Saito Ryuichi, Haruyama Shinichiro
Graduate School of System Design and Management, Keio University, 4-1-1, Hiyoshi, Kohoku Ward, Yokohama City, Kanagawa Prefecture 223-0061 Japan.
J Comput Soc Sci. 2023;6(1):359-388. doi: 10.1007/s42001-022-00186-4. Epub 2022 Nov 12.
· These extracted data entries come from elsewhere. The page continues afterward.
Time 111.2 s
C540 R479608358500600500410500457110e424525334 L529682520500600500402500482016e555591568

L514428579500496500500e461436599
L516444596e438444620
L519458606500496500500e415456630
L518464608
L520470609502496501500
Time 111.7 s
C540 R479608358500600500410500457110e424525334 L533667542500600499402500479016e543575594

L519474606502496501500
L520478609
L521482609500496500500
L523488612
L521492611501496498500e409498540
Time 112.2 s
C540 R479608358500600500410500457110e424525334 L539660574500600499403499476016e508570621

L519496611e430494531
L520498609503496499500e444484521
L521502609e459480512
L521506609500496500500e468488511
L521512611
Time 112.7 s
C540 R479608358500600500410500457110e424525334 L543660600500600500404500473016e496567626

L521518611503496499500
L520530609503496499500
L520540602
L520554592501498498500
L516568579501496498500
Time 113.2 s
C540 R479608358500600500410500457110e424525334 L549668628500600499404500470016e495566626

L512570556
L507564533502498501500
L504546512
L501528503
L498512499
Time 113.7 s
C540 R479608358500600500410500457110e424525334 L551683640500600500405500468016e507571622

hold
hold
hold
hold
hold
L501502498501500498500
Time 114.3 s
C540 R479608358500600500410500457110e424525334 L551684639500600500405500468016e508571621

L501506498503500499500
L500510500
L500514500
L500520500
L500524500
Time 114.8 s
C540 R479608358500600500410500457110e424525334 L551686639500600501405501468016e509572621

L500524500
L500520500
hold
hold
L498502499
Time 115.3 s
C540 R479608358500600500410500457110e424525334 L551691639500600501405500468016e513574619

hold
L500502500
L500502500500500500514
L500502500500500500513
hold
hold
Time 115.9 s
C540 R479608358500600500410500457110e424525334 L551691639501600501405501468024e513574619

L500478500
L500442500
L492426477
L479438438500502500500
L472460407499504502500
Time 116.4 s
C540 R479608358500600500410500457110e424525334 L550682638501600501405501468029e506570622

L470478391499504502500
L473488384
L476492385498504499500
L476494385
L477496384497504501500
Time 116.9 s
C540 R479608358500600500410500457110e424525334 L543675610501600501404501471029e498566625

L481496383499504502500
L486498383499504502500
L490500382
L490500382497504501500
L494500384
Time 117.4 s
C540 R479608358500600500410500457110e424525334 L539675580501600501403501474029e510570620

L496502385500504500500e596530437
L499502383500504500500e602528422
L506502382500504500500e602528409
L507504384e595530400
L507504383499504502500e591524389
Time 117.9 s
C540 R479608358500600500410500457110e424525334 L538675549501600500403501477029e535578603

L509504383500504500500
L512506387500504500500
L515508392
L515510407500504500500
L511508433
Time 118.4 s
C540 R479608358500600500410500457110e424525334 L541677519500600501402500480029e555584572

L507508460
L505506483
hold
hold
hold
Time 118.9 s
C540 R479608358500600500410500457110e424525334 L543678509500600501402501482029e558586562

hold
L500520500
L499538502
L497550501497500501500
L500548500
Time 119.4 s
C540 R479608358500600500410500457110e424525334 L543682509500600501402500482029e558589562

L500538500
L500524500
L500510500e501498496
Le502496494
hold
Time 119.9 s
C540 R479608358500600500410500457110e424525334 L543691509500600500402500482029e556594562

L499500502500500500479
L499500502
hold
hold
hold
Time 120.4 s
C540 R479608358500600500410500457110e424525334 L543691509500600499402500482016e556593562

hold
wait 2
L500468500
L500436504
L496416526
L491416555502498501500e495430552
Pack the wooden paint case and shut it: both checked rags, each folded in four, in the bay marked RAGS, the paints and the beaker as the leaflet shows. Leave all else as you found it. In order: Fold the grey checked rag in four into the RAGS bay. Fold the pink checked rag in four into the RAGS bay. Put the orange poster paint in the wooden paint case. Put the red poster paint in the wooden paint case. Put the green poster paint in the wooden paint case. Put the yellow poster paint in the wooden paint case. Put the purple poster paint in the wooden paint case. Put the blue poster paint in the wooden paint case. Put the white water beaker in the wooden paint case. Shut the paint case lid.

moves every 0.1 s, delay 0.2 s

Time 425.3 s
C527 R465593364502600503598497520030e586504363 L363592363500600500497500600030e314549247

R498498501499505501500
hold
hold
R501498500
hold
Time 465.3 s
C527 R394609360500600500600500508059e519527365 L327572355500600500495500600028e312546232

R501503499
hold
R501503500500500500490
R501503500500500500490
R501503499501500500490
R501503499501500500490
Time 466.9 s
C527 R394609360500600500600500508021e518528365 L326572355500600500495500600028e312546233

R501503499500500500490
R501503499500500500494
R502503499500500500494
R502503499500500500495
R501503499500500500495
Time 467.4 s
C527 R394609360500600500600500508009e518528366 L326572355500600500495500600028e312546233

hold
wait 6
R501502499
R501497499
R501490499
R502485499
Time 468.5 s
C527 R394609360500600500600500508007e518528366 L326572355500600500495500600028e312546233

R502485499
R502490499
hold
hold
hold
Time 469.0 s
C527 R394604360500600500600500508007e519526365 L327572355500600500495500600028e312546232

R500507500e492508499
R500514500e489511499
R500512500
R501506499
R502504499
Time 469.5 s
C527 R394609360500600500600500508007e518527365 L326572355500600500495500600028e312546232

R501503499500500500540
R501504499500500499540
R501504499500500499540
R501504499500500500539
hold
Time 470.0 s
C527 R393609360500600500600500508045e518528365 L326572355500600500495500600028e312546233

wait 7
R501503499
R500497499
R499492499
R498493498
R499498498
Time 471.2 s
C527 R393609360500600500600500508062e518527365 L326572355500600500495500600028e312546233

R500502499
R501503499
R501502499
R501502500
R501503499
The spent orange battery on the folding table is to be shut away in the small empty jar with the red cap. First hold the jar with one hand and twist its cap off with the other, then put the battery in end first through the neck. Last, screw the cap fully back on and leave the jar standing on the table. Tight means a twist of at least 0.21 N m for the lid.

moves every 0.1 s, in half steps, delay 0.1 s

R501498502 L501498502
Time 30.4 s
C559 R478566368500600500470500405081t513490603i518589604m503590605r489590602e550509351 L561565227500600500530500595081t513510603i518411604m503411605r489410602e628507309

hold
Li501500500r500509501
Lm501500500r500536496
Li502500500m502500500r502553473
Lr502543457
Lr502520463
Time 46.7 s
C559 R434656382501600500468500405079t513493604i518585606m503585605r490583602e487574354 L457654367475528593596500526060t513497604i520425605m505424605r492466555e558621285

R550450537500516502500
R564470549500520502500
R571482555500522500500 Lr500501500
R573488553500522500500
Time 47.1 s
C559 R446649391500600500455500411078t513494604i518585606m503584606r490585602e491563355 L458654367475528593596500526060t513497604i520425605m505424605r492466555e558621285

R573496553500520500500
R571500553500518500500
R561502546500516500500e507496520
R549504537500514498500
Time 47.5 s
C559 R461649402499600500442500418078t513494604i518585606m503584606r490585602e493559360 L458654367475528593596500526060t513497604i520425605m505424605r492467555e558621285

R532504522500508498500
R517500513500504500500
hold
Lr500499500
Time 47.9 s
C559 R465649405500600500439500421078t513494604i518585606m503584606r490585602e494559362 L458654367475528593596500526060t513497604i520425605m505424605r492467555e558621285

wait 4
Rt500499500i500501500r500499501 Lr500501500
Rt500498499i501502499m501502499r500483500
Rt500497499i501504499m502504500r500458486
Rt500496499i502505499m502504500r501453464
Since early 2020, the global coronavirus pandemic has strained economic activities and traditional lifestyles. For such emergencies, our paper proposes a social sentiment estimation model that changes in response to infection conditions and state government orders. By designing mediation keywords that do not directly evoke coronavirus, it is possible to observe sentiment waveforms that vary as confirmed cases increase or decrease and as behavioral restrictions are ordered or lifted over a long period. The model demonstrates guaranteed performance with transformer-based neural network models and has been validated in New York City, Los Angeles, and Chicago, given that coronavirus infections explode in overcrowded cities. The time-series of the extracted social sentiment reflected the infection conditions of each city during the 2-year period from pre-pandemic to the new normal and shows a concurrency of waveforms common to the three cities. The methods of this paper could be applied not only to analysis of the COVID-19 pandemic but also to analyses of a wide range of emergencies and they could be a policy support tool that complements traditional surveys in the future.
自2020年初以来,全球冠状病毒大流行给经济活动和传统生活方式带来了压力。针对此类紧急情况,我们的论文提出了一种社会情绪估计模型,该模型会根据感染情况和州政府命令做出变化。通过设计不直接唤起冠状病毒的中介关键词,可以观察到随着确诊病例的增加或减少以及行为限制的下达或解除,情绪波形在很长一段时间内的变化情况。该模型在基于Transformer的神经网络模型中展现出了有保障的性能,并且鉴于冠状病毒感染在人口密集城市激增,已在纽约市、洛杉矶和芝加哥得到验证。提取的社会情绪时间序列反映了从疫情前到新常态的两年期间每个城市的感染情况,并显示出三个城市共有的波形并发情况。本文的方法不仅可以应用于对新冠疫情的分析,还可以应用于广泛的紧急情况分析,并且它们可能成为未来补充传统调查的政策支持工具。